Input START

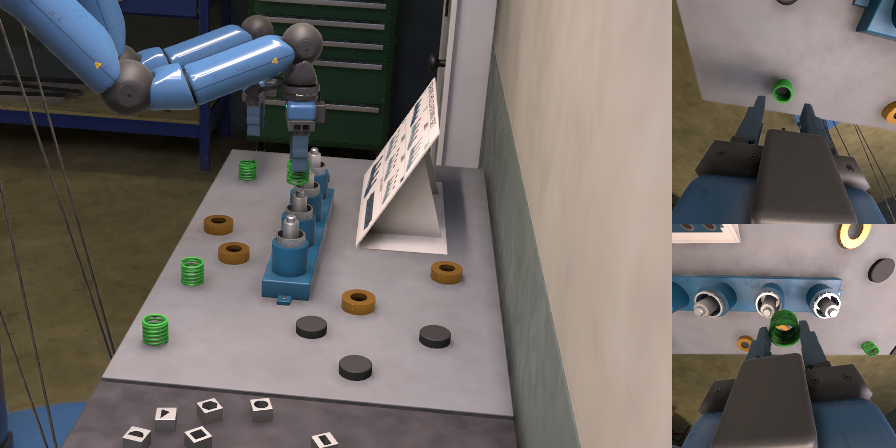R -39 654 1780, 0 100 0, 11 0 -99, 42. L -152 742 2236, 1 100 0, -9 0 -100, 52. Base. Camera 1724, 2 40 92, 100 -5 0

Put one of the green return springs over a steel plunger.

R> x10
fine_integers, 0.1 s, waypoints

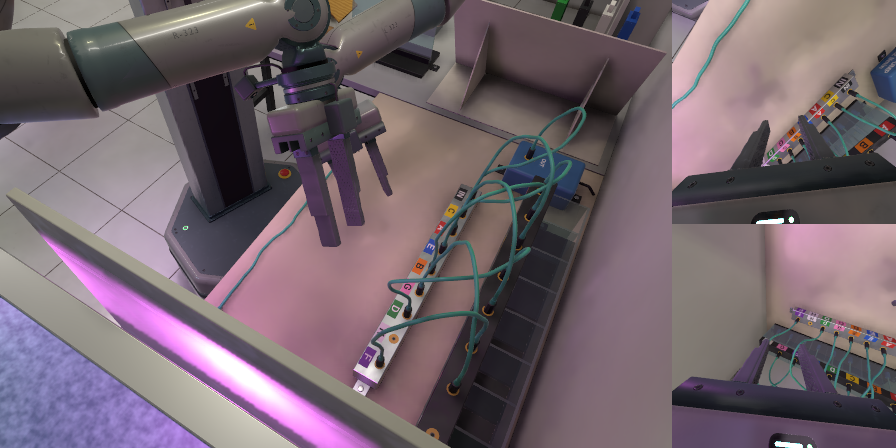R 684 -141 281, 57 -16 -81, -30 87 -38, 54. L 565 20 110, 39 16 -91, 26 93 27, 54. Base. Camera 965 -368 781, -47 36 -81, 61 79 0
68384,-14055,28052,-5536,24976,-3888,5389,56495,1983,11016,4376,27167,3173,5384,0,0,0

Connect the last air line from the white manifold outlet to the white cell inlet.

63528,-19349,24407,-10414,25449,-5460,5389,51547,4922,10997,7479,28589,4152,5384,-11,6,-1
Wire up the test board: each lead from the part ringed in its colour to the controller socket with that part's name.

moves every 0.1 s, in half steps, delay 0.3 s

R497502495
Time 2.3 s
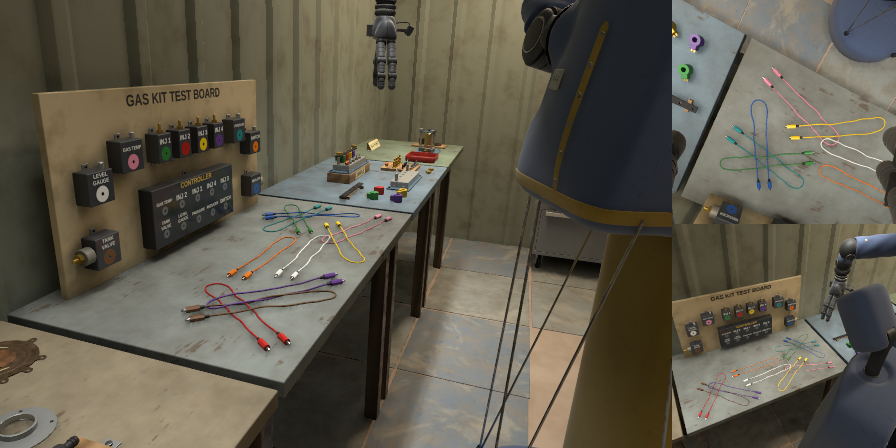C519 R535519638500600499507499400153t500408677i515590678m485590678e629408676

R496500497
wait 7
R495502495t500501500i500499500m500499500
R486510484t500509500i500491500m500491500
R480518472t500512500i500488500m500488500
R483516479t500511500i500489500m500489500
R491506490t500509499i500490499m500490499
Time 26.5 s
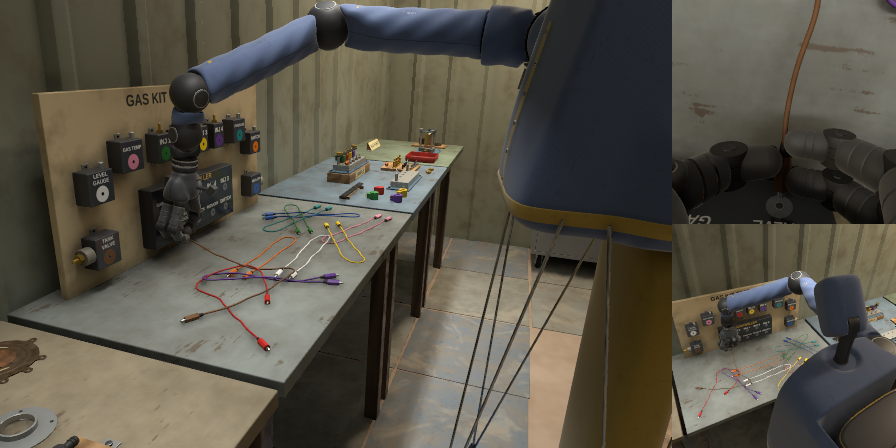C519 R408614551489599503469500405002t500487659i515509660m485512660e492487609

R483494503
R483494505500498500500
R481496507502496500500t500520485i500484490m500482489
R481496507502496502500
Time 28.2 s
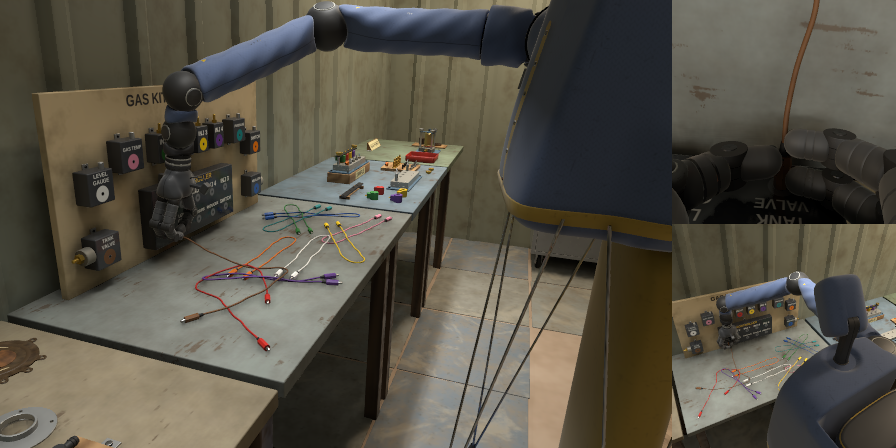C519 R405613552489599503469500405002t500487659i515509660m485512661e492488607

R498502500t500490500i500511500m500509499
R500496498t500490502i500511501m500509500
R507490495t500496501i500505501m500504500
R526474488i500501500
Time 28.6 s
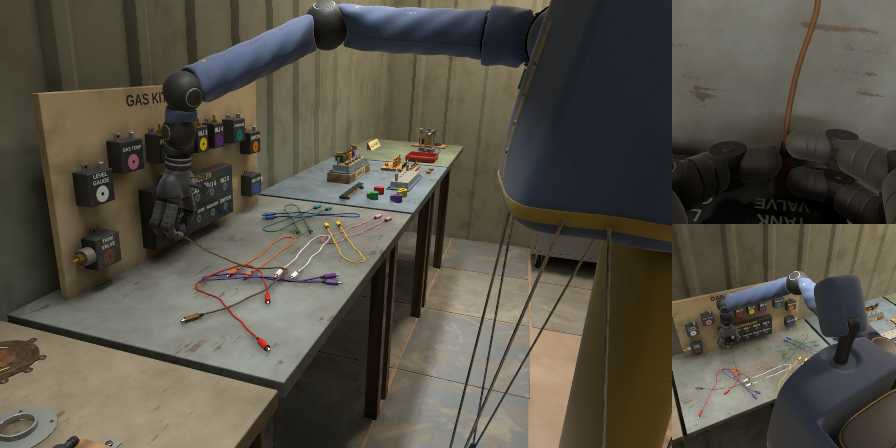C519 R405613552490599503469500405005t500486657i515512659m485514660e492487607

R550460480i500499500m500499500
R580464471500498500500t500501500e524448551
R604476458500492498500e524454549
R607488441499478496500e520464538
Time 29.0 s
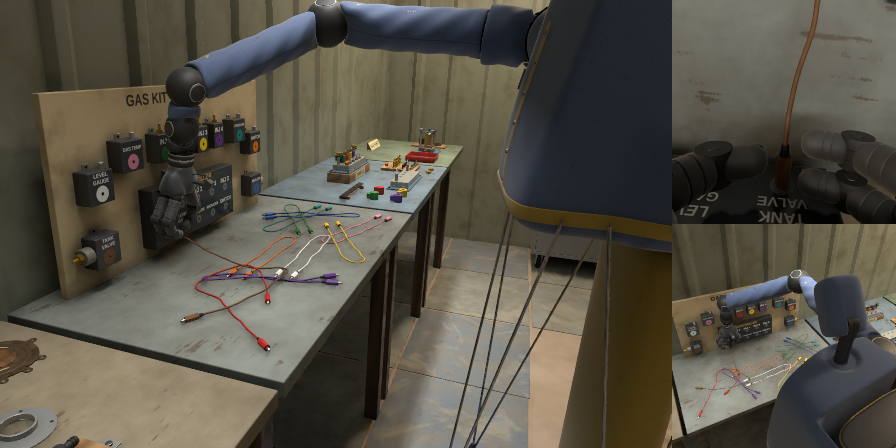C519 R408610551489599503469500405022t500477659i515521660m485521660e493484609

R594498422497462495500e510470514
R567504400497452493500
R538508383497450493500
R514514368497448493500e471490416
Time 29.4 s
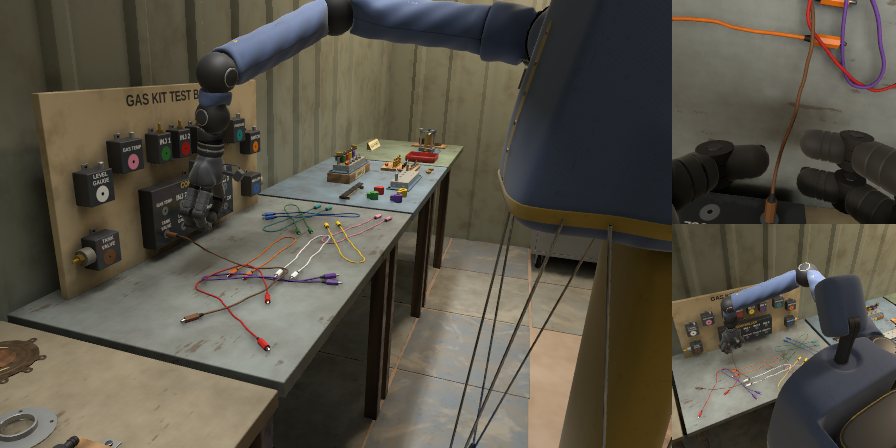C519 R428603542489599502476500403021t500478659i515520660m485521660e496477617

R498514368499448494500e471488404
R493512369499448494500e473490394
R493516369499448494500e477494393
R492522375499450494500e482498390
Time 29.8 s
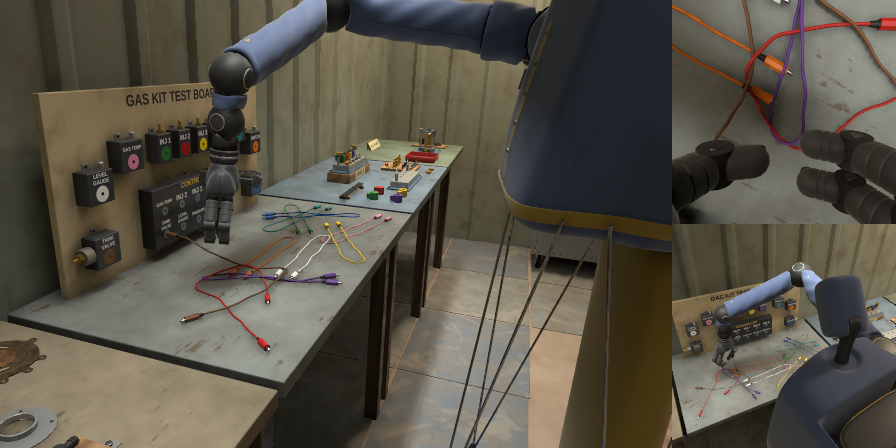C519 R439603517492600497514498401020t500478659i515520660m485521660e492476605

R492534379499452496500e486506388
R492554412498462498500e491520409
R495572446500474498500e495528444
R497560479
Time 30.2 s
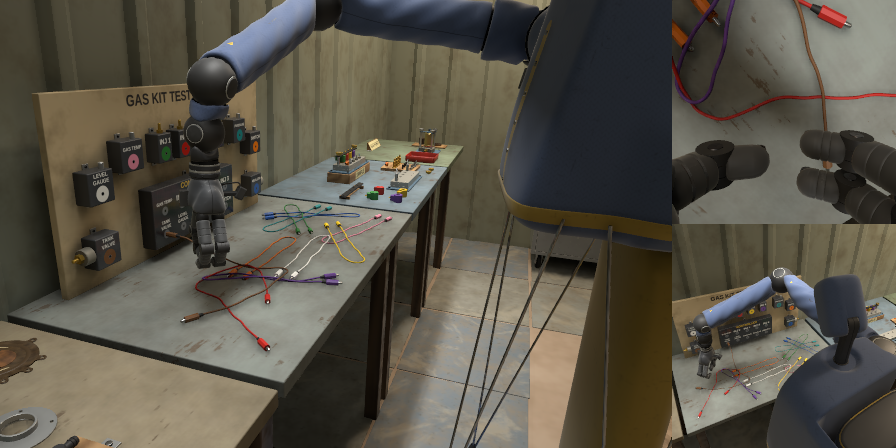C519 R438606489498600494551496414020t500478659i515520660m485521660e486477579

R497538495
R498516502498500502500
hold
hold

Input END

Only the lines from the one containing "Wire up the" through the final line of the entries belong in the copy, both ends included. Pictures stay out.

Wire up the test board: each lead from the part ringed in its colour to the controller socket with that part's name.

moves every 0.1 s, in half steps, delay 0.3 s

R497502495
Time 2.3 s
C519 R535519638500600499507499400153t500408677i515590678m485590678e629408676

R496500497
wait 7
R495502495t500501500i500499500m500499500
R486510484t500509500i500491500m500491500
R480518472t500512500i500488500m500488500
R483516479t500511500i500489500m500489500
R491506490t500509499i500490499m500490499
Time 26.5 s
C519 R408614551489599503469500405002t500487659i515509660m485512660e492487609

R483494503
R483494505500498500500
R481496507502496500500t500520485i500484490m500482489
R481496507502496502500
Time 28.2 s
C519 R405613552489599503469500405002t500487659i515509660m485512661e492488607

R498502500t500490500i500511500m500509499
R500496498t500490502i500511501m500509500
R507490495t500496501i500505501m500504500
R526474488i500501500
Time 28.6 s
C519 R405613552490599503469500405005t500486657i515512659m485514660e492487607

R550460480i500499500m500499500
R580464471500498500500t500501500e524448551
R604476458500492498500e524454549
R607488441499478496500e520464538
Time 29.0 s
C519 R408610551489599503469500405022t500477659i515521660m485521660e493484609

R594498422497462495500e510470514
R567504400497452493500
R538508383497450493500
R514514368497448493500e471490416
Time 29.4 s
C519 R428603542489599502476500403021t500478659i515520660m485521660e496477617

R498514368499448494500e471488404
R493512369499448494500e473490394
R493516369499448494500e477494393
R492522375499450494500e482498390
Time 29.8 s
C519 R439603517492600497514498401020t500478659i515520660m485521660e492476605

R492534379499452496500e486506388
R492554412498462498500e491520409
R495572446500474498500e495528444
R497560479
Time 30.2 s
C519 R438606489498600494551496414020t500478659i515520660m485521660e486477579

R497538495
R498516502498500502500
hold
hold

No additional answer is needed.